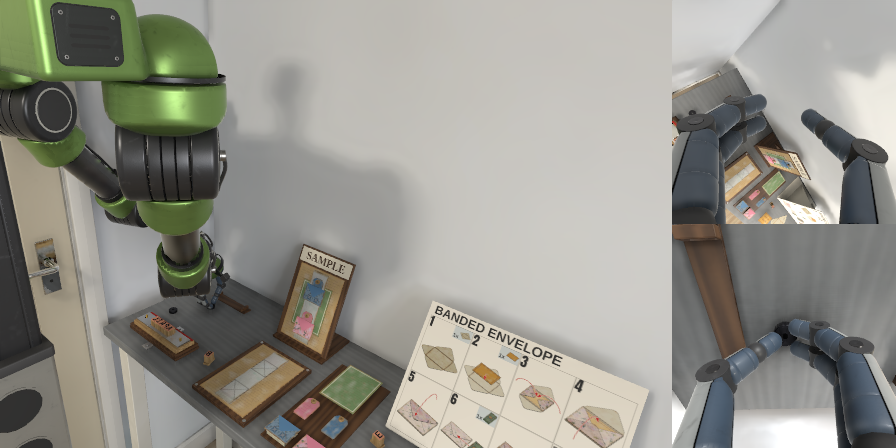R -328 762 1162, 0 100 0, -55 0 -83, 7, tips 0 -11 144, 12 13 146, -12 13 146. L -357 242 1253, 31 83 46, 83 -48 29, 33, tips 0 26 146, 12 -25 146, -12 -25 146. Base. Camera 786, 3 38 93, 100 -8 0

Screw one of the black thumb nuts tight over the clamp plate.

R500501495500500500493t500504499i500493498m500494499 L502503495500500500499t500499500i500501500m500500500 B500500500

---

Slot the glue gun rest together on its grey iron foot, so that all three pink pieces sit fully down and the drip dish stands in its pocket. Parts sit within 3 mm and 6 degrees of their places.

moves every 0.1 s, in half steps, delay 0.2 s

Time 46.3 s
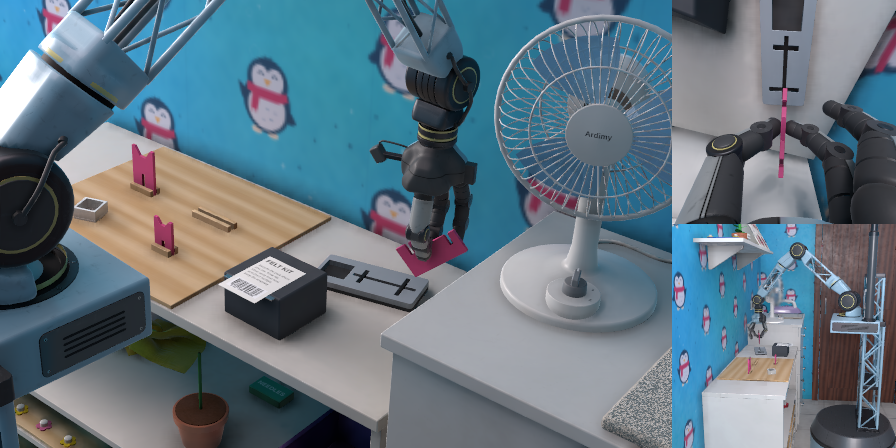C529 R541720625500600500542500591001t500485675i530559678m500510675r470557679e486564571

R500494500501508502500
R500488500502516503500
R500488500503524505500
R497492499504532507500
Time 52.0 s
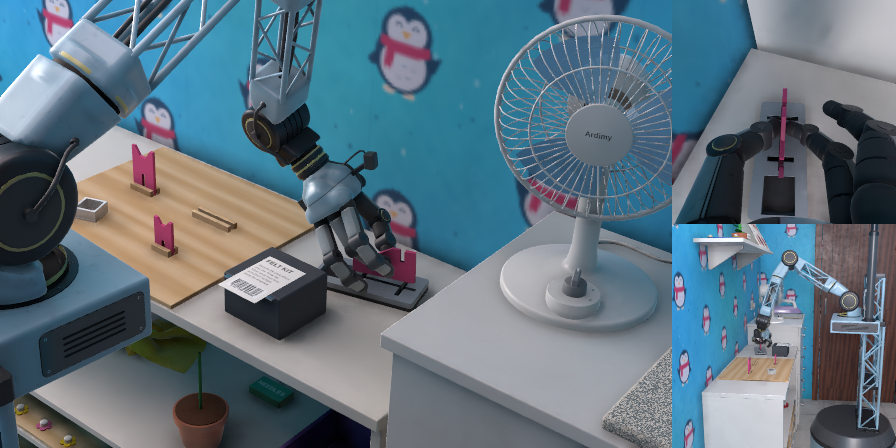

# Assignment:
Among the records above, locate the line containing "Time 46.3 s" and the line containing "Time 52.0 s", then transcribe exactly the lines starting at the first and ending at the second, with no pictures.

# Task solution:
Time 46.3 s
C529 R541720625500600500542500591001t500485675i530559678m500510675r470557679e486564571

R500494500501508502500
R500488500502516503500
R500488500503524505500
R497492499504532507500
Time 52.0 s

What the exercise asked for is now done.